Когда я отдыхал на Волыни, в Луцке (областном центре Волыни), я слышал там украинскую пословицу: «У нас в Луцкі все не по людські». Эта пословица навела меня на мысль, что в моём образовании было тоже что-то не по-человечески, не всё, как у людей. Начал заниматься в школе на год позже, чем мои сверстники. Дело в том, что отец мой был послан на работу в немецкую колонию в Одесской области. Это был район, где ещё при царице Екатерине были поселены немцы-колонисты, которые до второй мировой войны жили в этих районах, сохраняя язык, самобытную культуру. К началу учебного года нас, русскоязычных первоклассников, в деревне было три человека. Нас нашли, а вот преподавателя русскоязычного найти не удалось. На следующий год из Одессы прислали преподавательницу, которая с нами работала один учебный год и, к нашему несчастью, умерла. Нас, выпускников первого класса, посадили во второй класс с преподаванием всех предметов на немецком языке. В третьем и четвёртом классе я занимался в другой деревне в украинской школе, затем в Одессе закончил пятый класс. До девятого класса занимался в Ижевске, в эвакуации в русской школе. Девятый, последний школьный мой класс, закончил в Одессе в украинской школе. Здесь я показал полное незнание русского языка. Написав сочинение с 13 ошибками, я был оставлен на второй год в девятом классе. Для меня это было равнозначно быть отданным в рекруты. Совершенно случайно я узнал о существовании в Одессе строительного техникума, в котором давали отсрочку призыва в армию со второго курса. Я летом сдал экстерном экзамены за первый курс техникума, и к призыву в армию у меня был документ учащегося второго курса техникума. Работая над дипломным проектом в техникуме, я сдал вступительные экзамены в Одесский строительный институт на заочное отделение.... Но через девять месяцев моей работы по специальности в деревне меня призывают на действительную службу в армию, причём не в ноябре, как обычно призывают всех, а в марте, при спецнаборе. Так я стал солдатом - стройбатовцем с дипломом техника-строителя. Мне не дали возможности заниматься в военном училище, хотя все техники-строители роты ехали в Ленинград сдавать экзамены. Теперь я зачислен в школу младших офицеров. Ну что же? Школа – так школа! Что она мне даёт? Наверное, право работать. Это тоже немало. Эти размышления уже давно меня мучили, и теперь, после первой физзарядки в школе, опять посетили меня.

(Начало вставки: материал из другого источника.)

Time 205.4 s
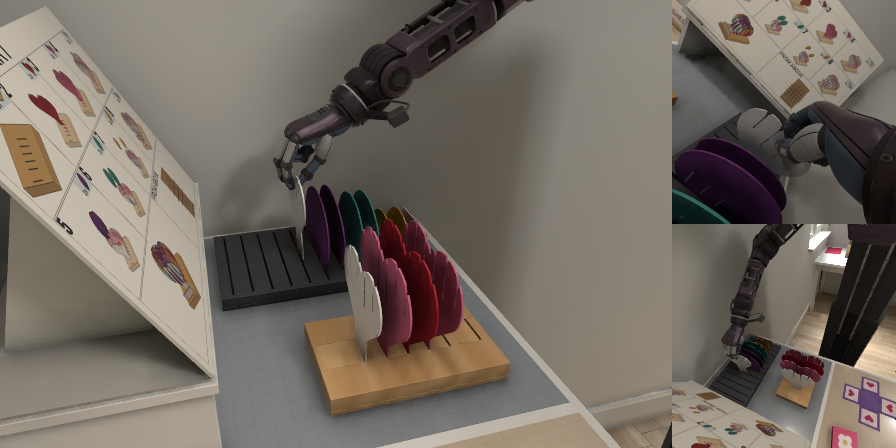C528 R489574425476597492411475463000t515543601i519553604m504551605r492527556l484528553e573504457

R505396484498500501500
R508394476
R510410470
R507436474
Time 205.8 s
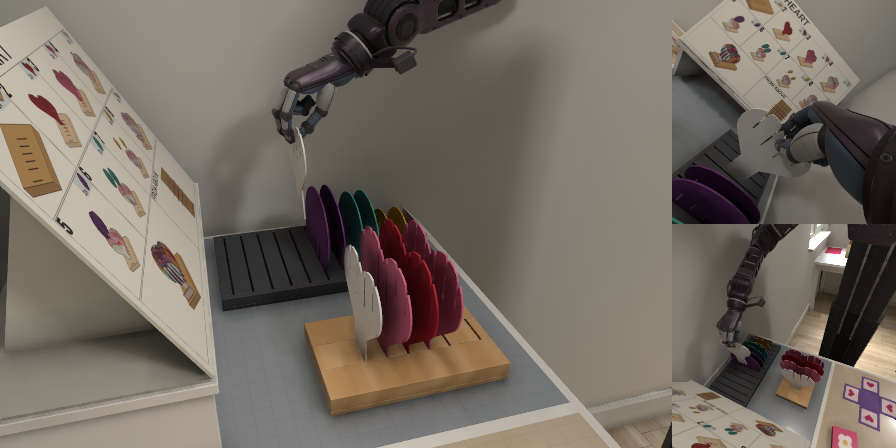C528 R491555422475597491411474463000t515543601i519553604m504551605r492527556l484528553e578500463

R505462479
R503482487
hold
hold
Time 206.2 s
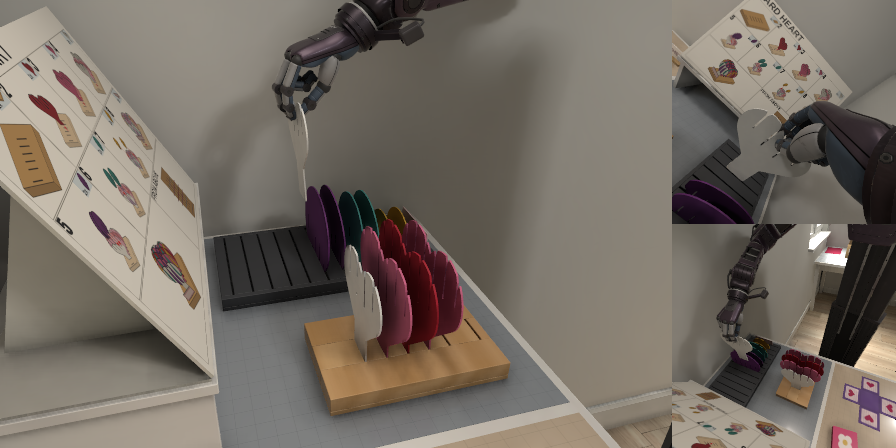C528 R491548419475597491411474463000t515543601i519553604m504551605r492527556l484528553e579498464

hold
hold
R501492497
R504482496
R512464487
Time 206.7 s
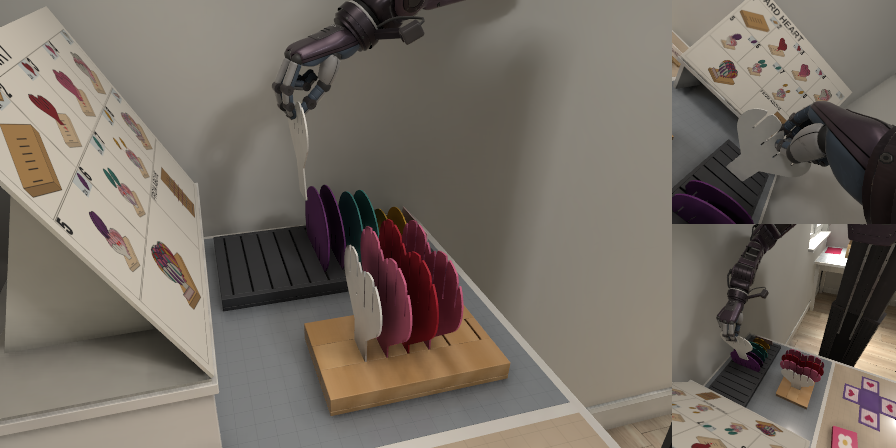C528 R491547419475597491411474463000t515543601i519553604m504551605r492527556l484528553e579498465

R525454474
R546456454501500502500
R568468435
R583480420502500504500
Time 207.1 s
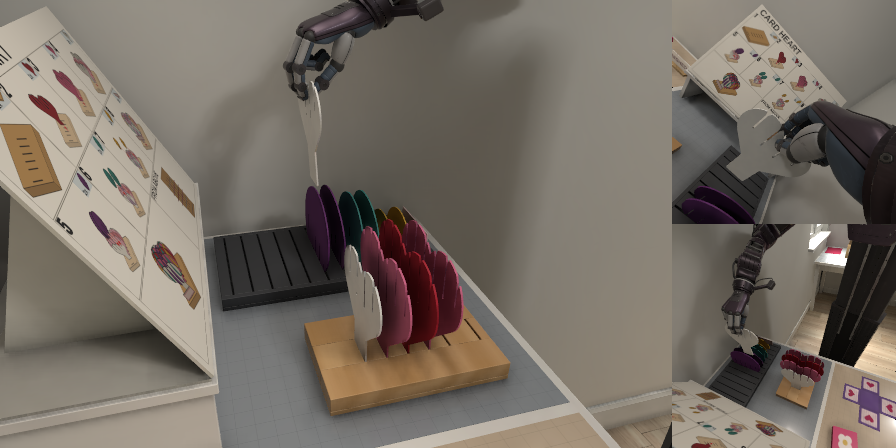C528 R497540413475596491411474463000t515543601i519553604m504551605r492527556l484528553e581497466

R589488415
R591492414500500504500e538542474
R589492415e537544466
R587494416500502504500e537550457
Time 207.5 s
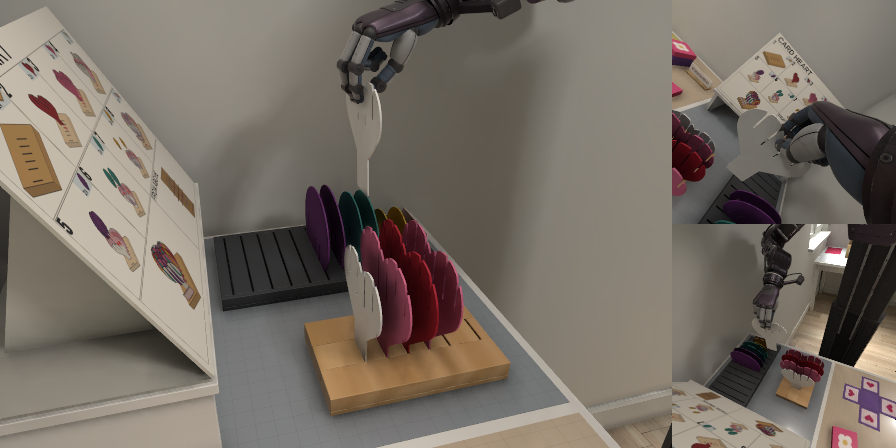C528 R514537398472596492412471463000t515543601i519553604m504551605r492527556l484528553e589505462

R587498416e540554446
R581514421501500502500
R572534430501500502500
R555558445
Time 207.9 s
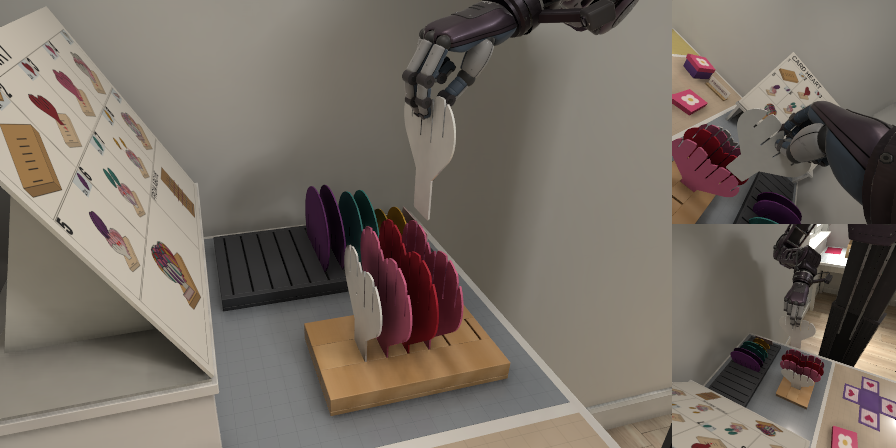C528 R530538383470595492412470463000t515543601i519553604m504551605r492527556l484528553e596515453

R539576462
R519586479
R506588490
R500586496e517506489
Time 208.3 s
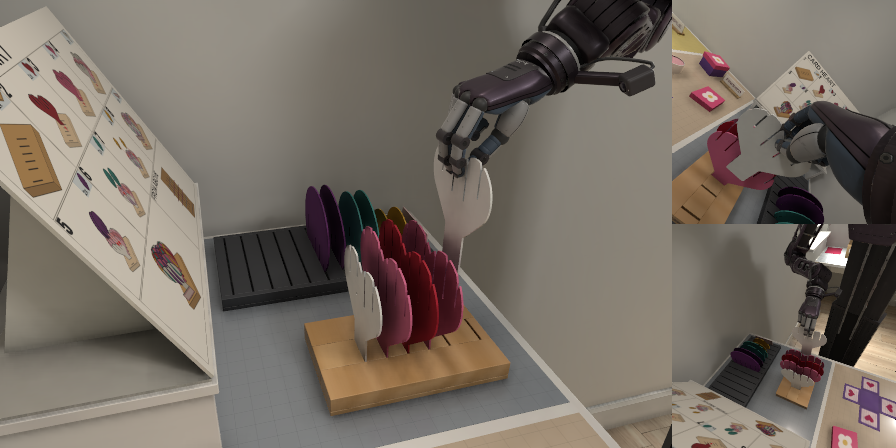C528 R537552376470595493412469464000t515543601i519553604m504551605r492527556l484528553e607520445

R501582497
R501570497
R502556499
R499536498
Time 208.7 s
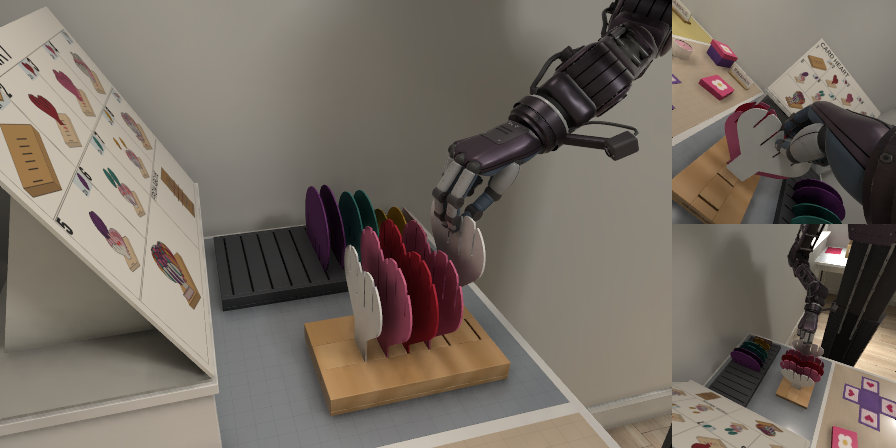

Как в первые дни службы в 147 батальоне, всё начиналось сначала, и всё было впервые. После оттепели первых дней Нового года ударили морозы. Воздух был чист и влажен. С залива по засыпанной снегом земле гонимый ветром туман окутывал всё, что попадало ему на пути: строения, кустарники, автомашины, людей. Всё покрывалось белым инеем. У людей из носа при выдохе стекала вода, у усатых на усах намерзали ледяные окатыши, а бородатые все были похожи на Дедов Морозов.
Мы стояли в строю на плацу и ждали появление командира, начальника курсов. Старшина с разных сторон осматривал строй, стараясь его идеально выровнять. Мы просили старшину, чтобы разрешил нам «опустить уши», т. е. опустить клапаны ушанок, но наши просьбы разбивались об старшину, как об каменную стену. Старшина и сам мучился, притопывая сапогами, и время от времени тер уши шерстяными перчатками. Но вот раздалась команда «Смирно»! Мы все замерли. Мы замерли не от команды, поданной старшиной, а от удивления. К нам приближался офицер. Внешний вид его олицетворял звание офицера. Выше среднего роста, широкоплечий, спортивного телосложения, стройный, со вкусом подогнано обмундирование, шинель, сапоги, портупея. Но не это нас поразило. Вместо ушанки на его высоко поставленной голове лихо сидела фуражка, а на ладонях отсутствовали перчатки. Приняв рапорт у старшины, офицер поздоровался с нами и представился:
– Я старший лейтенант Суслов, начальник штаба школы.
Ни имени, ни отчества он не назвал. Раздвинув шеренги строя на два шага, он прошёл вдоль шеренг и, узнав фамилию учащегося, каждого поздравил с началом занятий в школе. При рукопожатии мы опять были удивлены: руки без перчаток были горячими. Начальник штаба нас ознакомил с целью, поставленной перед школой, с программой. После всей этой церемонии мы зашли в казарму, разделись и пошли в класс или, как здесь его называли, комнату для занятий. Старшина назначил первого попавшего «под руку», а может быть, хотевшего попасть под неё, старшего, или дежурного. Когда пришёл офицер преподаватель, дежурный скомандовал группе: «Встать, смирно»! Отдав рапорт преподавателю, скомандовал «Вольно!», и занятия начались.